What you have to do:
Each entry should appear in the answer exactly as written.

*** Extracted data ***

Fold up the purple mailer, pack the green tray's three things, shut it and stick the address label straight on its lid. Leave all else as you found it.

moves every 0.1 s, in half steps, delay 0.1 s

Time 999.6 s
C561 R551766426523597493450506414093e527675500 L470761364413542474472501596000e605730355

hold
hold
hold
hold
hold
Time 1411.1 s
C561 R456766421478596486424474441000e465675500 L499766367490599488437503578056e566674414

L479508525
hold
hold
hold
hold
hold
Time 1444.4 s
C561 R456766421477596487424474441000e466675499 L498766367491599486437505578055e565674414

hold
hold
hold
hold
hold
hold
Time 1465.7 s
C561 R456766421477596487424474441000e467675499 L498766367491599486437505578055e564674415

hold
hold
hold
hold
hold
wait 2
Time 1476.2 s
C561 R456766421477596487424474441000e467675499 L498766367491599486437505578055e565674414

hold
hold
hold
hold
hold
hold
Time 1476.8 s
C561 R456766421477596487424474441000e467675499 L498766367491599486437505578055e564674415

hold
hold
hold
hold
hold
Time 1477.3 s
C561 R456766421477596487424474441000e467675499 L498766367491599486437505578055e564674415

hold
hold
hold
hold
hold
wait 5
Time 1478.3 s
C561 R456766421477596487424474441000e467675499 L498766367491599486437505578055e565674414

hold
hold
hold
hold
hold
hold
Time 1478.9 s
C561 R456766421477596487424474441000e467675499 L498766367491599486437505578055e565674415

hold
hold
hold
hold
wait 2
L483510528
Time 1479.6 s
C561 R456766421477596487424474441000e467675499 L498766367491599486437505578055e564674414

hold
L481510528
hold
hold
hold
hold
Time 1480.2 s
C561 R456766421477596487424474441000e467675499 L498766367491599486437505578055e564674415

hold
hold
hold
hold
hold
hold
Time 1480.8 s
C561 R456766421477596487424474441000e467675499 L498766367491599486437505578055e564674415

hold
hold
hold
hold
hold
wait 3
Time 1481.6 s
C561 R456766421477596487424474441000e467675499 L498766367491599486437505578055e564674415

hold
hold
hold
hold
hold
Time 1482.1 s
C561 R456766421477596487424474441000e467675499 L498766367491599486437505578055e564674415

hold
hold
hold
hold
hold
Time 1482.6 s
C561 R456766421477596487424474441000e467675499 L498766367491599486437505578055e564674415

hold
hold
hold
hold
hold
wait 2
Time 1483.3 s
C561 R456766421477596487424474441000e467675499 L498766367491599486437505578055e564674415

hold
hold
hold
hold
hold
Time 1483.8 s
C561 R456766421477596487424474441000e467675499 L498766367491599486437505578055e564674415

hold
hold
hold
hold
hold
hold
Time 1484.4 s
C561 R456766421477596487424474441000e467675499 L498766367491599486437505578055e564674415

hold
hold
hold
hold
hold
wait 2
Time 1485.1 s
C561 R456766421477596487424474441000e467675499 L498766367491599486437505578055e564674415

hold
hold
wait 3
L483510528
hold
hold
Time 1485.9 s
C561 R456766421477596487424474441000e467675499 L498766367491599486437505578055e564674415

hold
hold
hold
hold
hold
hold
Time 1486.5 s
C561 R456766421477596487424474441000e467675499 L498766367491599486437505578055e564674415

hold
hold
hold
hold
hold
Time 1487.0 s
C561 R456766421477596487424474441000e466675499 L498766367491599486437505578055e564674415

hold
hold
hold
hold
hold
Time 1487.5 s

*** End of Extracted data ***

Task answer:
Fold up the purple mailer, pack the green tray's three things, shut it and stick the address label straight on its lid. Leave all else as you found it.

moves every 0.1 s, in half steps, delay 0.1 s

Time 999.6 s
C561 R551766426523597493450506414093e527675500 L470761364413542474472501596000e605730355

hold
hold
hold
hold
hold
Time 1411.1 s
C561 R456766421478596486424474441000e465675500 L499766367490599488437503578056e566674414

L479508525
hold
hold
hold
hold
hold
Time 1444.4 s
C561 R456766421477596487424474441000e466675499 L498766367491599486437505578055e565674414

hold
hold
hold
hold
hold
hold
Time 1465.7 s
C561 R456766421477596487424474441000e467675499 L498766367491599486437505578055e564674415

hold
hold
hold
hold
hold
wait 2
Time 1476.2 s
C561 R456766421477596487424474441000e467675499 L498766367491599486437505578055e565674414

hold
hold
hold
hold
hold
hold
Time 1476.8 s
C561 R456766421477596487424474441000e467675499 L498766367491599486437505578055e564674415

hold
hold
hold
hold
hold
Time 1477.3 s
C561 R456766421477596487424474441000e467675499 L498766367491599486437505578055e564674415

hold
hold
hold
hold
hold
wait 5
Time 1478.3 s
C561 R456766421477596487424474441000e467675499 L498766367491599486437505578055e565674414

hold
hold
hold
hold
hold
hold
Time 1478.9 s
C561 R456766421477596487424474441000e467675499 L498766367491599486437505578055e565674415

hold
hold
hold
hold
wait 2
L483510528
Time 1479.6 s
C561 R456766421477596487424474441000e467675499 L498766367491599486437505578055e564674414

hold
L481510528
hold
hold
hold
hold
Time 1480.2 s
C561 R456766421477596487424474441000e467675499 L498766367491599486437505578055e564674415

hold
hold
hold
hold
hold
hold
Time 1480.8 s
C561 R456766421477596487424474441000e467675499 L498766367491599486437505578055e564674415

hold
hold
hold
hold
hold
wait 3
Time 1481.6 s
C561 R456766421477596487424474441000e467675499 L498766367491599486437505578055e564674415

hold
hold
hold
hold
hold
Time 1482.1 s
C561 R456766421477596487424474441000e467675499 L498766367491599486437505578055e564674415

hold
hold
hold
hold
hold
Time 1482.6 s
C561 R456766421477596487424474441000e467675499 L498766367491599486437505578055e564674415

hold
hold
hold
hold
hold
wait 2
Time 1483.3 s
C561 R456766421477596487424474441000e467675499 L498766367491599486437505578055e564674415

hold
hold
hold
hold
hold
Time 1483.8 s
C561 R456766421477596487424474441000e467675499 L498766367491599486437505578055e564674415

hold
hold
hold
hold
hold
hold
Time 1484.4 s
C561 R456766421477596487424474441000e467675499 L498766367491599486437505578055e564674415

hold
hold
hold
hold
hold
wait 2
Time 1485.1 s
C561 R456766421477596487424474441000e467675499 L498766367491599486437505578055e564674415

hold
hold
wait 3
L483510528
hold
hold
Time 1485.9 s
C561 R456766421477596487424474441000e467675499 L498766367491599486437505578055e564674415

hold
hold
hold
hold
hold
hold
Time 1486.5 s
C561 R456766421477596487424474441000e467675499 L498766367491599486437505578055e564674415

hold
hold
hold
hold
hold
Time 1487.0 s
C561 R456766421477596487424474441000e466675499 L498766367491599486437505578055e564674415

hold
hold
hold
hold
hold
Time 1487.5 s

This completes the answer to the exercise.